「痩せると人の性格は変わるのでしょうか?」
ある掲示板にこのような質問がよせられていました。
それに対する書き込みをのぞいてみると・・・
「明るくなった」
「何事にもやる気が湧いてきます」
「自信が持てるようになった」
「外出するのが待ち遠しい」
「何にでも前向きになった」
このようなポジティブな言葉が並んでいました。
果たしてこれはただ痩せたことに対する一時的な感情でしょうか?
実はこれには医学的な理由が存在するのです。
コロナやインフルエンザに感染すると発熱、咽頭痛、頭痛、咳などの症状に悩まされます。
この症状はウイルスがからだのあちこちに散らばり、その場所でウイルスとからだの戦いが起きたことを意味します。
病巣部にはサイトカインと総称される様々な生理活性物質が産生されて、感染が起きていることを全身に知らせます。
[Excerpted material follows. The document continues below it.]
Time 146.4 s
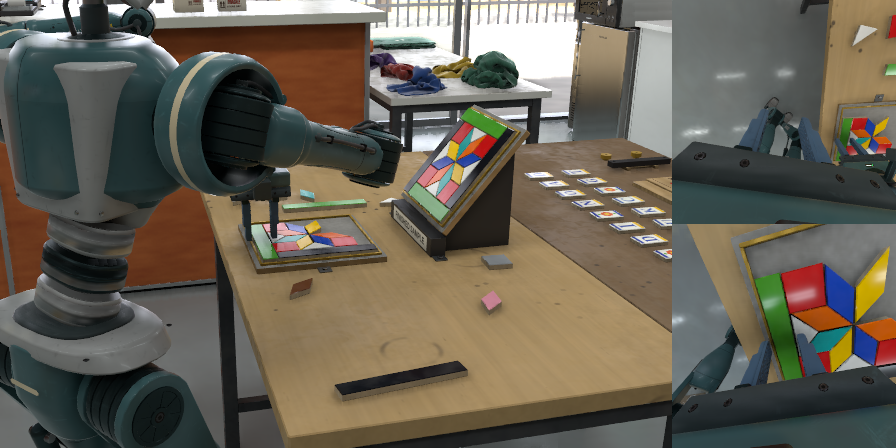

その結果感染した部分に血流が増え、白血球が集まってきて侵略者と戦います。
たとえばかぜを引いたときの喉の痛みを思い浮かべるとわかりやすいでしょう。
のどに血流が増えその部分が熱を帯び赤く腫れ上がり、神経を圧迫して痛みが生じます。
侵略者と戦った白血球の残骸が膿になります。
ちなみに熱感、発赤、腫脹、疼痛を炎症の4徴候と呼びます。
さてこんな状態になったときの私たちの気分はどうでしょう?
やる気も食欲も低下して、ふとんを被って寝ていたくなりますね。
このように気分を落ち込ませることもサイトカインの役割のひとつで、感情を使って私たちを引きこもらせ安静を保ちエネルギー消費を節約して病気との戦いに備えているのです。
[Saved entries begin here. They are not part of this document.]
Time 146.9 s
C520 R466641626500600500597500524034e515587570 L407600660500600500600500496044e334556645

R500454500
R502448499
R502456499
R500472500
ここで注目して頂きたいことは、炎症が起きるのは感染症に限ったことではないということです。
私たちの祖先が狩猟採集民であった時代の炎症は、多くが細菌やウイルスによる感染や怪我で起きて、ほとんどが一過性でした。
ところが現代ではライフスタイルの変化によって引き起こされた、喫煙、環境汚染物質、ジャンクフード、座りすぎ、肥満、精神的ストレスも炎症の要因となり、しかも長期間持続性であることが特徴的です。
スェーデンの精神科医アンデシュ・ハンセンは著書「ストレス脳」の中で次のように述べています。
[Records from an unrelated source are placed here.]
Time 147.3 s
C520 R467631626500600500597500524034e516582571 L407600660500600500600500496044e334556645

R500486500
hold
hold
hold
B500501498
「身体は炎症が感染によるものなのか現代のライフスタイル要因によるものなのかを見分けることができない。
同じことが脳についても言える。
現代の炎症要因でも、細菌やウイルスに攻撃されている時と同じシグナルが脳に送られてしまう。
そのシグナルが長く続きすぎると──そして現代の炎症要因というのは長期的なものだから──脳は「命が危険にさらされていて、常に攻撃を受けている!」と誤解してしまう。
そこで脳は気分を下げるという調整を行い、私たちを引きこもらせようとする。
精神的に立ち止まらせ、その状態が長く続く。(中略)
つまり私たちがうつと呼ぶ状態だ。
このように、うつも炎症に起因する病気のリストに入ってくるのだ。」
感染症や精神的なストレスと並んで、肥満は体内で炎症を起こす大きな要因となります。
内臓脂肪は単なるエネルギー貯蔵庫ではなく内分泌器官でもあるため、いろいろなサイトカインが作られいて炎症も引き起こしてしまうのです。
からだは脂肪細胞を異物とみなして、退治しようとしているのかもしれませんね。
長時間座っていることや肥満に対して脳が危険を察知して、感染症のときと同様に感情を使って気分をうつ状態にさせると考えられています。
要するに肥満は炎症を引き起こし、感染症のときと同じように精神状態を悪化させ引きこもらせるのです。
しかし感染症が終息すれば・・・
元気、やる気も復活しますね。
肥満も同様です。
痩せれば炎症をおこす脂肪細胞が消失するわけですから、悪い精神状態や引きこもりから回復して、掲示板のコメントのように明るく積極的に振る舞えるようになるのも自然なことでしょう。